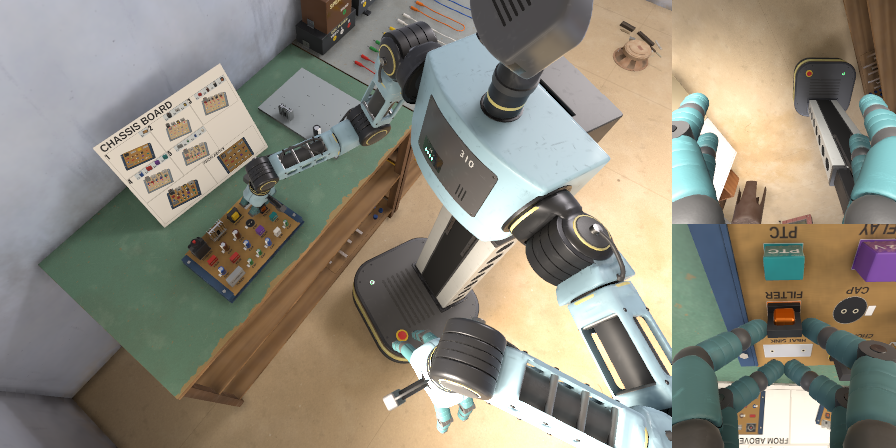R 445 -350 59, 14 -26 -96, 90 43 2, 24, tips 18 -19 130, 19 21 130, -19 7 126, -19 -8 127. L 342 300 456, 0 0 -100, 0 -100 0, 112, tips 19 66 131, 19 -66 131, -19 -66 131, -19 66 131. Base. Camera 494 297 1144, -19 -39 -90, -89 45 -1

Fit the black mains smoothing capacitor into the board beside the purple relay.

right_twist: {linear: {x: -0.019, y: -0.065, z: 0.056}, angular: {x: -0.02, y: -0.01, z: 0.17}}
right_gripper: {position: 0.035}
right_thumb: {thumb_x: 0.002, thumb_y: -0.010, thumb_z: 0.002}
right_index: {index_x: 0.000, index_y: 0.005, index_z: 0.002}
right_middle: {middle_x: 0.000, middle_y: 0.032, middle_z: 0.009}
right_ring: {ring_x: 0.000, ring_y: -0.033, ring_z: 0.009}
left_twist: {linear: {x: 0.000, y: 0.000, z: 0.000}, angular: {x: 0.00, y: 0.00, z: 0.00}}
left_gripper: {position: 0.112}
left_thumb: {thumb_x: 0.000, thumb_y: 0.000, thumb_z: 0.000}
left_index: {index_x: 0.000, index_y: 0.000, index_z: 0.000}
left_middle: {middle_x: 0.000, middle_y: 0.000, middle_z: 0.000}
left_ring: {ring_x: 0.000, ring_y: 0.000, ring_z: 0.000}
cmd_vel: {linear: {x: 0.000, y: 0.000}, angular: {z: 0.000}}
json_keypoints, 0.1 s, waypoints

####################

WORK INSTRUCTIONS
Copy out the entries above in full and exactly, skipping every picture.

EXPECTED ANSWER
R 445 -350 59, 14 -26 -96, 90 43 2, 24, tips 18 -19 130, 19 21 130, -19 7 126, -19 -8 127. L 342 300 456, 0 0 -100, 0 -100 0, 112, tips 19 66 131, 19 -66 131, -19 -66 131, -19 66 131. Base. Camera 494 297 1144, -19 -39 -90, -89 45 -1

Fit the black mains smoothing capacitor into the board beside the purple relay.

right_twist: {linear: {x: -0.019, y: -0.065, z: 0.056}, angular: {x: -0.02, y: -0.01, z: 0.17}}
right_gripper: {position: 0.035}
right_thumb: {thumb_x: 0.002, thumb_y: -0.010, thumb_z: 0.002}
right_index: {index_x: 0.000, index_y: 0.005, index_z: 0.002}
right_middle: {middle_x: 0.000, middle_y: 0.032, middle_z: 0.009}
right_ring: {ring_x: 0.000, ring_y: -0.033, ring_z: 0.009}
left_twist: {linear: {x: 0.000, y: 0.000, z: 0.000}, angular: {x: 0.00, y: 0.00, z: 0.00}}
left_gripper: {position: 0.112}
left_thumb: {thumb_x: 0.000, thumb_y: 0.000, thumb_z: 0.000}
left_index: {index_x: 0.000, index_y: 0.000, index_z: 0.000}
left_middle: {middle_x: 0.000, middle_y: 0.000, middle_z: 0.000}
left_ring: {ring_x: 0.000, ring_y: 0.000, ring_z: 0.000}
cmd_vel: {linear: {x: 0.000, y: 0.000}, angular: {z: 0.000}}
json_keypoints, 0.1 s, waypoints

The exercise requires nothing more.